The direction Congress may take on wholesale electricity markets in the 116th Congress remains unclear. In the 115th Congress, the House Energy & Commerce Committee held a series of hearing on these markets, but the Senate Energy & Natural Resources Committee never began a comparable effort. The leadership of the House Energy & Commerce Committee will continue its examination of the Federal Power Act this year, which could touch on wholesale markets issues, and held a hearing on oversight of FERC in June 2019 that examined how the Commission’s decisions impact the nation’s energy and environmental future. Topics covered included transmission policy, energy storage in wholesale markets, and wholesale capacity markets.
American Public Power Association Position
APPA continues to respond to federal regulatory proceedings and legal actions, both independently and with other stakeholders, in support of public power’s interest to ensure its ability to secure capacity at just and reasonable rates and to self-supply capacity without hindrance. Additionally, the Association believes constantly shifting rules are indicative of more foundational problems and has long advocated for fundamental reforms that would transition from mandatory capacity markets to voluntary residual markets. Under such a market, primary procurement of capacity would be conducted by states and local public power and cooperative utilities through bilateral contracts and ownership of capacity. As an interim step to such wholesale reform, APPA has sought to fully restore public power rights to self-supply within the existing mandatory capacity markets.
In close cooperation with its members, in the spring of 2015, the Association drafted legislative language for this intermediate fix for the RTO capacity markets. It proposed that: 1) RTOs that have not yet implemented a mandatory capacity market should not move to do so without unanimous support by the states in the region; and 2) RTOs that have already adopted a mandatory capacity market should not impair (through rates, rules, regulations, or practices affecting rates) the ability of a load-serving entity6 to meet its capacity obligations through a resource it owns, builds, controls, or for which it has a contract for capacity.
1. Electric utility customers can also sell their willingness to curtail power usage as capacity. This service is called demand response.
2. See APPA’s issue brief, “Wholesale Electricity Markets and Regional Transmission Organizations,” for more information about RTOs.
3. MISO sought to develop a mandatory capacity market in 2011, but the Federal Energy Regulatory Commission rejected the proposal.
4. Another six percent has been for demand response, a form of capacity in that a customer stands ready to reduce its demand for power during times of peak usage.

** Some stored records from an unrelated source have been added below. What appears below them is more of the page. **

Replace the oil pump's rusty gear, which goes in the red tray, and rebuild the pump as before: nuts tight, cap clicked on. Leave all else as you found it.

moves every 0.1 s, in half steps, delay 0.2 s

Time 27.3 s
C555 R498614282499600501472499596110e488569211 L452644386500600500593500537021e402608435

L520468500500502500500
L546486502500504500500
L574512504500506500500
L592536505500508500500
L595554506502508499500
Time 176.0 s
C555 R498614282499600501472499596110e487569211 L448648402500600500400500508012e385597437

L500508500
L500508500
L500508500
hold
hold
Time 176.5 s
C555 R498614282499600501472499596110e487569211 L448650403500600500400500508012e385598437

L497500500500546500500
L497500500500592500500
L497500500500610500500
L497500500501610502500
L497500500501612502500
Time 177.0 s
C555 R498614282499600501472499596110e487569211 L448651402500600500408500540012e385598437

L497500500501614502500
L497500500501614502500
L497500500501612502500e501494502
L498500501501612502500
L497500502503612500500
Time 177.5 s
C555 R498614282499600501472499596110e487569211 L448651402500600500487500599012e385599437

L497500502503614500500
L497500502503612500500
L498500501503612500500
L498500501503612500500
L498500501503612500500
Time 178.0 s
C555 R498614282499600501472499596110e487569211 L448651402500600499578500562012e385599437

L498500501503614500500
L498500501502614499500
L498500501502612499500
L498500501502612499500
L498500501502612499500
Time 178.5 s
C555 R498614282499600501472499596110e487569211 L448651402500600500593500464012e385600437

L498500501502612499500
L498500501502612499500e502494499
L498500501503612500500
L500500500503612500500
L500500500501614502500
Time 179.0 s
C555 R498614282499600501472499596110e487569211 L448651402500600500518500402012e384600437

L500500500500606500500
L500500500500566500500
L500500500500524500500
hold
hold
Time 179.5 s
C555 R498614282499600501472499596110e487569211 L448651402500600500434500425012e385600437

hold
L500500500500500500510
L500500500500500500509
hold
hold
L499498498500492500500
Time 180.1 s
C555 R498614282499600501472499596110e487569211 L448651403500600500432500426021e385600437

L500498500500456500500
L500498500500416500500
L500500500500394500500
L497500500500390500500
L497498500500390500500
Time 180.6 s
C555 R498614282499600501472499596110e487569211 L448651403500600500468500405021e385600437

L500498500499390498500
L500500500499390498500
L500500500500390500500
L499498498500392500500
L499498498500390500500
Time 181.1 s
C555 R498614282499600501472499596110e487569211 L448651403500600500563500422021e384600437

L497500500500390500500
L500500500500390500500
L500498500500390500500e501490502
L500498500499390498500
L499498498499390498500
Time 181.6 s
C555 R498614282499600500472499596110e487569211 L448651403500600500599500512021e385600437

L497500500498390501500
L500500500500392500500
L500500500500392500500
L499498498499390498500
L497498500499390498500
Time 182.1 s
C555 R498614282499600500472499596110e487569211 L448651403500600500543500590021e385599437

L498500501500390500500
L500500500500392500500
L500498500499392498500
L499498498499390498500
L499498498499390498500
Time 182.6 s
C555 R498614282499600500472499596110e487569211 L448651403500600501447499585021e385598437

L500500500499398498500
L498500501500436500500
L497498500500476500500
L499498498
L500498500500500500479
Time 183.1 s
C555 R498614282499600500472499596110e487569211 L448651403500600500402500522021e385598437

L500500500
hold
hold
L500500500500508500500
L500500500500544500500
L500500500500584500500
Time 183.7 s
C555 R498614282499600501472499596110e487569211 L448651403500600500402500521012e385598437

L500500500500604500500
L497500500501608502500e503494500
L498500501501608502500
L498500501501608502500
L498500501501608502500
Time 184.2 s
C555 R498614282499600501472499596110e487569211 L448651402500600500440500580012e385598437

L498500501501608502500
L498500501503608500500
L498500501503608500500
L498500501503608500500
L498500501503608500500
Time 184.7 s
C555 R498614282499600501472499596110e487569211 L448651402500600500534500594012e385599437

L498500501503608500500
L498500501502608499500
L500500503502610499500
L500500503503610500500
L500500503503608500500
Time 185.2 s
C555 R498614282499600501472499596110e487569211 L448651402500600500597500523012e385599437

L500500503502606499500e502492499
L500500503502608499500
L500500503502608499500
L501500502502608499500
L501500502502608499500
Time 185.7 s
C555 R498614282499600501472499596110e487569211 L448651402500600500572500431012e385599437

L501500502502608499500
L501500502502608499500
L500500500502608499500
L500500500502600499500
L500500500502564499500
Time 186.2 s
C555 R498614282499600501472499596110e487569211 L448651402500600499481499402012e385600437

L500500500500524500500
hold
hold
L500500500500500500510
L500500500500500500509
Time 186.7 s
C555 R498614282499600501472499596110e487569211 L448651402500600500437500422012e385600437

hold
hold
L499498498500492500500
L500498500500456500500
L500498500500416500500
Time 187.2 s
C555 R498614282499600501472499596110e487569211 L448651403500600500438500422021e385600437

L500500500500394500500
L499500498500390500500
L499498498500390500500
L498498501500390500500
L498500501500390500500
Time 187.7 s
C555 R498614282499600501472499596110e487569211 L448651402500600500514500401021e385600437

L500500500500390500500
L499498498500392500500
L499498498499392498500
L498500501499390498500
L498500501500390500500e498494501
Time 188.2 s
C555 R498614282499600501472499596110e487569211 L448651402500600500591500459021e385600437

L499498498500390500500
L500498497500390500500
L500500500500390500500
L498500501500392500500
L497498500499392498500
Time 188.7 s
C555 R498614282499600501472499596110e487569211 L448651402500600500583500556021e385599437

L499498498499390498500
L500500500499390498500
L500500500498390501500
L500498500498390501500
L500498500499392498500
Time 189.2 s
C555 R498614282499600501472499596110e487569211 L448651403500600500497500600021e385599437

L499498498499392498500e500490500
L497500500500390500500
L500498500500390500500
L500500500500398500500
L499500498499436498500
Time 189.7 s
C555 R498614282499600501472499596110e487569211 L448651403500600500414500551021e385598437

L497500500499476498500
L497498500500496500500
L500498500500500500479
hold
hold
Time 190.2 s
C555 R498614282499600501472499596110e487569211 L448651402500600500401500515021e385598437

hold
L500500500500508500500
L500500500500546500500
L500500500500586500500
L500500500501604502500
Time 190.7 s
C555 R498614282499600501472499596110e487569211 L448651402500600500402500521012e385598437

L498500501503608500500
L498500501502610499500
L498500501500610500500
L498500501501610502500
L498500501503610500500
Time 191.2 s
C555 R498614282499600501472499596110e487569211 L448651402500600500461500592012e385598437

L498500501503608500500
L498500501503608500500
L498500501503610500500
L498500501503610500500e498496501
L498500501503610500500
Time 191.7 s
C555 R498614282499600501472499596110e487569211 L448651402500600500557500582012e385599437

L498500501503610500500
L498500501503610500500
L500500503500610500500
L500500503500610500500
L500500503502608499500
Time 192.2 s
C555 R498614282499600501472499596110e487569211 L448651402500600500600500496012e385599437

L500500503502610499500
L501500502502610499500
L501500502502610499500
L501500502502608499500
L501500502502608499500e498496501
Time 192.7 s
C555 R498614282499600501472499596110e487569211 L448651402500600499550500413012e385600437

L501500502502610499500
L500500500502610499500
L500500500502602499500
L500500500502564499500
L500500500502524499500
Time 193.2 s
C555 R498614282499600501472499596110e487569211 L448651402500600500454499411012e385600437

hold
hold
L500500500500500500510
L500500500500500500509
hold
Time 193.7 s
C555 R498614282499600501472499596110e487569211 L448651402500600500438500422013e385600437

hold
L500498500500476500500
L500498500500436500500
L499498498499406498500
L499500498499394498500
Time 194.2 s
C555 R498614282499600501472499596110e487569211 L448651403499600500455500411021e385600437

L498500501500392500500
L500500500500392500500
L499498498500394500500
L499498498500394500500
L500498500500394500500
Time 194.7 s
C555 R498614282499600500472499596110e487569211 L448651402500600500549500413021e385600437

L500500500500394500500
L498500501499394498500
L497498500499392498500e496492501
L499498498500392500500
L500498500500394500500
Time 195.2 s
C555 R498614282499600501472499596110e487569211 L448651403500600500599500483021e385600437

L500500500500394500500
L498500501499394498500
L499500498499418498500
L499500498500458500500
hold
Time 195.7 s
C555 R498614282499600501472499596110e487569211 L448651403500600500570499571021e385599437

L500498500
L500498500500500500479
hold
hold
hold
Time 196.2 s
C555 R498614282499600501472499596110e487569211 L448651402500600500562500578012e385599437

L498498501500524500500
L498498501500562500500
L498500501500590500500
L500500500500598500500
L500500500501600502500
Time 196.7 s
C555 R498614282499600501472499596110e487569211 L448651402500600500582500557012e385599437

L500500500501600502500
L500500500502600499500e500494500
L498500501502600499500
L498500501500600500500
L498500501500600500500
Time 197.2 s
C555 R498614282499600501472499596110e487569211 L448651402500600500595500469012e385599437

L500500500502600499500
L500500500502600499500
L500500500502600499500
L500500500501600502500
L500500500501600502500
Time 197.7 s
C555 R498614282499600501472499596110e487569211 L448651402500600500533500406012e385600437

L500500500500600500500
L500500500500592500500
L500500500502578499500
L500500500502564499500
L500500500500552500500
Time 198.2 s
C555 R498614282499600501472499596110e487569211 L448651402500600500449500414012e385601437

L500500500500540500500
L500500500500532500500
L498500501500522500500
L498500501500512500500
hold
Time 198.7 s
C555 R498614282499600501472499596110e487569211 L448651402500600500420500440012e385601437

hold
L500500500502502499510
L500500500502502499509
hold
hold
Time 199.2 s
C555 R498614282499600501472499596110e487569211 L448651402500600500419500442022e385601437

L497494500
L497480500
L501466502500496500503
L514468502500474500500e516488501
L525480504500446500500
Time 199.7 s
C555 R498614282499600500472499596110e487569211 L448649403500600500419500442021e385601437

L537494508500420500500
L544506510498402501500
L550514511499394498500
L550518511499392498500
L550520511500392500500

5. These units had “contracts-for-differences,” whereby the seller receives, and the buyer pays, the agreed-upon contract price, not the capacity auction clearing price. Either the seller or buyer makes a payment to the other based on the difference between the auction and contract price.
6. A load-serving entity is an entity, including a utility or a load aggregator or power marketer, that has been granted the authority or has an obligation to provide electricity to a group of customers, such as those within the utility’s service territory.